This paper, which was published on September 14, 2016, examines the effect of N,N-Dimethyltryptamine (DMT) on hypoxia-induced cellular changes. It specifically looks at the role of the Sigma-1 receptor.
Abstract: DMT is capable of reducing cell death when cells are placed in a hypoxic environment. Sigma-1 receptor activity is involved in that effect.
Authors: Attila Szabo, Attila Kovacs, Jordi Riba, Srdjan Djurovic, Eva Rajnavolgyi, and Ede Frecska
The Sigma-1 receptor is known to play a role in cellular responses to hypoxia and DMT is a known ligand for the receptor. DMT’s effect on Sigma-1 has been studied to some degree and this study further explores DMT’s effects to see if it can protect cells during hypoxia.
Here are the cell types that were used:
- Cortical neurons derived from human-induced pluripotent stem cells (iPSCs).
- Monoctye-derived macrophages (moMACs)
- Monocyte-derived dendritic cells (moDCs)
Sigma-1 Expression in iPSC-Derived Neurons
Expression of Sigma-1 hadn’t been investigated in iPSC-derived cortical neurons, whereas it has been looked at in moMACs and moDACs, both of which express high levels of Sigma-1.
The neural stem cells were found to have a low baseline expression level. But, as the cells differentiate into neurons, the expression increases, ultimately reaching a peak at the end of the differentiation.
DMT Boosts Survival During Hypoxia
To see how cells would respond during hypoxia, an environment with 0.5% oxygen was used.
Cell death, more so with the neurons, was observed and it was reduced with DMT. DMT was used at a concentration ranging from 10 – 200 uM, with the efficacy depending on the cell type.
- Neurons (after 6 hours of hypoxia)
- Control = 19% survival
- 10 uM DMT = 31% survival
- 50 uM DMT = 64% survival
Significant beneficial changes were seen with neurons beginning at 10 uM, whereas 50 uM had an effect in moMACs and moDCs. No difference in the MACs/DCs was seen between 50 uM and 200 uM. Also, the survival rate was still relatively high in moMACs and moDCs by the 6 hour mark, though the drop that was seen could be reduced with DMT.
DMT Affects HIF-1a Expression
Hypoxia-inducible factor 1-alpha (HIF-1a) normally increases during hypoxia, a change that can largely be prevented by DMT at 50 uM.
All of the control cells showed higher levels of HIF-1a protein expression after 6 hours of hypoxia. When DMT was used, the increase was much lower.
VEGF (vascular endothelial growth factor), a protein connected with HIF-1a, appears to increase (as seen by measuring mRNA expression) during hypoxia. This change was blunted by DMT as well.
When a non-hypoxic environment is used, DMT has no effect on HIF-1a.
Sigma-1 Is Involved In These Effects
To make sure Sigma-1 is actually involved, two separate methods were employed. First, the Sigma-1 gene was silenced. Second, an antagonist was used.
In the first test, silencing led to the following receptor downregulation:
- Over 93% in neurons
- Over 96% in moMACs
- Over 91% in moDCs
Silencing of the gene got rid of DMT’s ability to boost cell survival during hypoxia. It also blocked the HIF-1a modulation.

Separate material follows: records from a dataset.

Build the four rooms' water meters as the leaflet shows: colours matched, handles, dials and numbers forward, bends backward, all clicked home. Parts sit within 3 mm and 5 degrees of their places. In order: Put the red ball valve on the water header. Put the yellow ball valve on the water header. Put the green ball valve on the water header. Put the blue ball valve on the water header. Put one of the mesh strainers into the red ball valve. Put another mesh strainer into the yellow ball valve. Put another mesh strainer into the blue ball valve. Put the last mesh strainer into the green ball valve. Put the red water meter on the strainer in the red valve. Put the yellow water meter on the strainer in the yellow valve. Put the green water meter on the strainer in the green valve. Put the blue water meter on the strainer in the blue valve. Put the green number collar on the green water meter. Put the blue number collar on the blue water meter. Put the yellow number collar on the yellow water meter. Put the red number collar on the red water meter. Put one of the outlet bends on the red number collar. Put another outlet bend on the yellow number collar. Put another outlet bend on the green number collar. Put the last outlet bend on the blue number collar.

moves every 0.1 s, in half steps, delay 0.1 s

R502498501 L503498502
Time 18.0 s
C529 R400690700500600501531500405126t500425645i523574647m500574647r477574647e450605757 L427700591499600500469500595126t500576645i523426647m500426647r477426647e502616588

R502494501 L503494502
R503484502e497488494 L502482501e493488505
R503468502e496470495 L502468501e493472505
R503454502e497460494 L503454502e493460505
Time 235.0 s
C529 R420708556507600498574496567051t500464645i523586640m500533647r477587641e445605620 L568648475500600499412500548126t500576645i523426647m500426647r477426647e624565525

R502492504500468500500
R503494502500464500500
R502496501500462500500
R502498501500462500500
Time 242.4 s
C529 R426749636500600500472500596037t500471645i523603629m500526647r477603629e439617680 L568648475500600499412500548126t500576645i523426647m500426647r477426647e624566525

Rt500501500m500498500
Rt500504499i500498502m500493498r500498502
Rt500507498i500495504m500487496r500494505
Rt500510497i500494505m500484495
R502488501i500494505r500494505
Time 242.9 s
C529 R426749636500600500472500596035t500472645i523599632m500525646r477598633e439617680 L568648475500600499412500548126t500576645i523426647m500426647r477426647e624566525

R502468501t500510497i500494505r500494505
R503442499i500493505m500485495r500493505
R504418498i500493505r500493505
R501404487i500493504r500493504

Sigma-1 silenced cells treated with DMT did worse in hypoxia than the control cells.
As for the antagonist experiment, BD1063 was used. It successfully blocked DMT’s effect on survival and HIF-1a.
Hypoxia is capable of causing significant cell death in iPSC-derived cortical neurons, moMACs, and moDCs. When DMT is used, a concentration of 10 uM – 50 uM can improve cell survival in neurons, while 50 uM improves survival in the other cells.
Just as cell death is induced, HIF-1a is normally increased along with VEGF mRNA expression. DMT also greatly reduces these effects.
DMT appears to exert a protective effect during hypoxia and those effects are connected to Sigma-1 receptor agonism.